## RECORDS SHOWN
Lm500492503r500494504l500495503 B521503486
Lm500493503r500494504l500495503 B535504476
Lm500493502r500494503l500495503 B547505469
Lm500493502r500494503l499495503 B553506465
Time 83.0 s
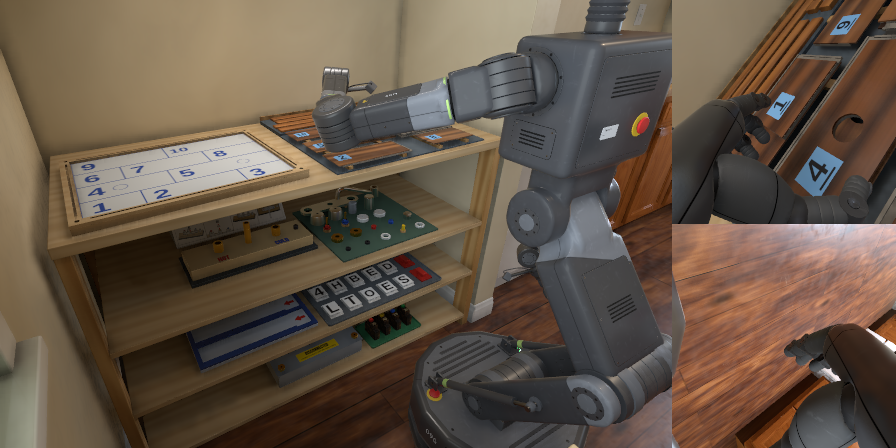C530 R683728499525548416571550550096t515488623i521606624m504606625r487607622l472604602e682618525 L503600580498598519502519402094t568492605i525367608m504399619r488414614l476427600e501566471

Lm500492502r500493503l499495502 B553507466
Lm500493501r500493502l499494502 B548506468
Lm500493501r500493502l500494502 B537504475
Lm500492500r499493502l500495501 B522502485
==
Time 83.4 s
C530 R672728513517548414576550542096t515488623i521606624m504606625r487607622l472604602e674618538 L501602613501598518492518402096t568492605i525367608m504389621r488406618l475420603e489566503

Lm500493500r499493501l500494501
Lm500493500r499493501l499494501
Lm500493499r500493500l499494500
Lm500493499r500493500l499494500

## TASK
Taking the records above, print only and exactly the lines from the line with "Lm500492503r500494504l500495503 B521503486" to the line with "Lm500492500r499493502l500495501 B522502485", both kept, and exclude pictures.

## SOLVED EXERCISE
Lm500492503r500494504l500495503 B521503486
Lm500493503r500494504l500495503 B535504476
Lm500493502r500494503l500495503 B547505469
Lm500493502r500494503l499495503 B553506465
Time 83.0 s
C530 R683728499525548416571550550096t515488623i521606624m504606625r487607622l472604602e682618525 L503600580498598519502519402094t568492605i525367608m504399619r488414614l476427600e501566471

Lm500492502r500493503l499495502 B553507466
Lm500493501r500493502l499494502 B548506468
Lm500493501r500493502l500494502 B537504475
Lm500492500r499493502l500495501 B522502485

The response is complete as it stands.